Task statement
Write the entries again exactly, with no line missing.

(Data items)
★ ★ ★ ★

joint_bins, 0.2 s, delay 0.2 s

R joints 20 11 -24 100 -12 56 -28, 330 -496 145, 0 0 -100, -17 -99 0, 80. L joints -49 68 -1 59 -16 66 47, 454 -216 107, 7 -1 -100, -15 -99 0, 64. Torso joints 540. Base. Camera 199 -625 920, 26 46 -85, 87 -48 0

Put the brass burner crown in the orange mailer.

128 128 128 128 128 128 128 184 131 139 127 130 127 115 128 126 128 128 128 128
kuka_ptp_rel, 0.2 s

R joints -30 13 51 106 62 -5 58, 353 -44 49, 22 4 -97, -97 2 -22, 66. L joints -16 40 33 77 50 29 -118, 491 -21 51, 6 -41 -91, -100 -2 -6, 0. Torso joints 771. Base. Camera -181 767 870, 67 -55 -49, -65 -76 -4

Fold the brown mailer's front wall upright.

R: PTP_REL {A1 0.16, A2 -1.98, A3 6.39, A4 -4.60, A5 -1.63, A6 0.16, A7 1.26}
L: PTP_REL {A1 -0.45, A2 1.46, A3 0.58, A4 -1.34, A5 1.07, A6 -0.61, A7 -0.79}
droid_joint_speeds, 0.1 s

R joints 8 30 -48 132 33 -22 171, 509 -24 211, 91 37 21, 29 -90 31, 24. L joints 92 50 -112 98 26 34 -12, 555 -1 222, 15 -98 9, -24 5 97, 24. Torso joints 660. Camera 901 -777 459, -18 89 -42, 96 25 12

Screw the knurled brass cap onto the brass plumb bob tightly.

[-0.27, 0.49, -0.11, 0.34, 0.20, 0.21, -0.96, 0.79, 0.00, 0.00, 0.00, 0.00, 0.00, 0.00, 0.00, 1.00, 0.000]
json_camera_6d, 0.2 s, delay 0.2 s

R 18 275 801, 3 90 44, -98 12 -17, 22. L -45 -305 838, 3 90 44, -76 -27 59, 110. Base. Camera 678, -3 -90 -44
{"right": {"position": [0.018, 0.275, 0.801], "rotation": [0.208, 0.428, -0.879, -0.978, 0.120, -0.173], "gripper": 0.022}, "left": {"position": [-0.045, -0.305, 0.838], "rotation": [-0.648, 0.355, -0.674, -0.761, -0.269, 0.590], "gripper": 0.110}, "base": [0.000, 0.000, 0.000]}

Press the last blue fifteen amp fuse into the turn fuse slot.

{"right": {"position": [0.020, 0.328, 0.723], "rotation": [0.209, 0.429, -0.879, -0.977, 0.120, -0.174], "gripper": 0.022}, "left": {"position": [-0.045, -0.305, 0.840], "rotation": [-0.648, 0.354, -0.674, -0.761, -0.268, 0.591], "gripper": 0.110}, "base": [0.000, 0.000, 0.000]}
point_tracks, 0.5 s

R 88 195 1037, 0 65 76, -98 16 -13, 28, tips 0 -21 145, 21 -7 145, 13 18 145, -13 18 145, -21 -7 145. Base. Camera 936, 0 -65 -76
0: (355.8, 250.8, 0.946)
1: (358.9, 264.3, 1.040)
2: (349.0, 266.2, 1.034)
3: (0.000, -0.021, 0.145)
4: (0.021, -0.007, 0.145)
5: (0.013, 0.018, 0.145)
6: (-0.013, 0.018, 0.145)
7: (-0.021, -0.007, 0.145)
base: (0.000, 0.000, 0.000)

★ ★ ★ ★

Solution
joint_bins, 0.2 s, delay 0.2 s

R joints 20 11 -24 100 -12 56 -28, 330 -496 145, 0 0 -100, -17 -99 0, 80. L joints -49 68 -1 59 -16 66 47, 454 -216 107, 7 -1 -100, -15 -99 0, 64. Torso joints 540. Base. Camera 199 -625 920, 26 46 -85, 87 -48 0

Put the brass burner crown in the orange mailer.

128 128 128 128 128 128 128 184 131 139 127 130 127 115 128 126 128 128 128 128
kuka_ptp_rel, 0.2 s

R joints -30 13 51 106 62 -5 58, 353 -44 49, 22 4 -97, -97 2 -22, 66. L joints -16 40 33 77 50 29 -118, 491 -21 51, 6 -41 -91, -100 -2 -6, 0. Torso joints 771. Base. Camera -181 767 870, 67 -55 -49, -65 -76 -4

Fold the brown mailer's front wall upright.

R: PTP_REL {A1 0.16, A2 -1.98, A3 6.39, A4 -4.60, A5 -1.63, A6 0.16, A7 1.26}
L: PTP_REL {A1 -0.45, A2 1.46, A3 0.58, A4 -1.34, A5 1.07, A6 -0.61, A7 -0.79}
droid_joint_speeds, 0.1 s

R joints 8 30 -48 132 33 -22 171, 509 -24 211, 91 37 21, 29 -90 31, 24. L joints 92 50 -112 98 26 34 -12, 555 -1 222, 15 -98 9, -24 5 97, 24. Torso joints 660. Camera 901 -777 459, -18 89 -42, 96 25 12

Screw the knurled brass cap onto the brass plumb bob tightly.

[-0.27, 0.49, -0.11, 0.34, 0.20, 0.21, -0.96, 0.79, 0.00, 0.00, 0.00, 0.00, 0.00, 0.00, 0.00, 1.00, 0.000]
json_camera_6d, 0.2 s, delay 0.2 s

R 18 275 801, 3 90 44, -98 12 -17, 22. L -45 -305 838, 3 90 44, -76 -27 59, 110. Base. Camera 678, -3 -90 -44
{"right": {"position": [0.018, 0.275, 0.801], "rotation": [0.208, 0.428, -0.879, -0.978, 0.120, -0.173], "gripper": 0.022}, "left": {"position": [-0.045, -0.305, 0.838], "rotation": [-0.648, 0.355, -0.674, -0.761, -0.269, 0.590], "gripper": 0.110}, "base": [0.000, 0.000, 0.000]}

Press the last blue fifteen amp fuse into the turn fuse slot.

{"right": {"position": [0.020, 0.328, 0.723], "rotation": [0.209, 0.429, -0.879, -0.977, 0.120, -0.174], "gripper": 0.022}, "left": {"position": [-0.045, -0.305, 0.840], "rotation": [-0.648, 0.354, -0.674, -0.761, -0.268, 0.591], "gripper": 0.110}, "base": [0.000, 0.000, 0.000]}
point_tracks, 0.5 s

R 88 195 1037, 0 65 76, -98 16 -13, 28, tips 0 -21 145, 21 -7 145, 13 18 145, -13 18 145, -21 -7 145. Base. Camera 936, 0 -65 -76
0: (355.8, 250.8, 0.946)
1: (358.9, 264.3, 1.040)
2: (349.0, 266.2, 1.034)
3: (0.000, -0.021, 0.145)
4: (0.021, -0.007, 0.145)
5: (0.013, 0.018, 0.145)
6: (-0.013, 0.018, 0.145)
7: (-0.021, -0.007, 0.145)
base: (0.000, 0.000, 0.000)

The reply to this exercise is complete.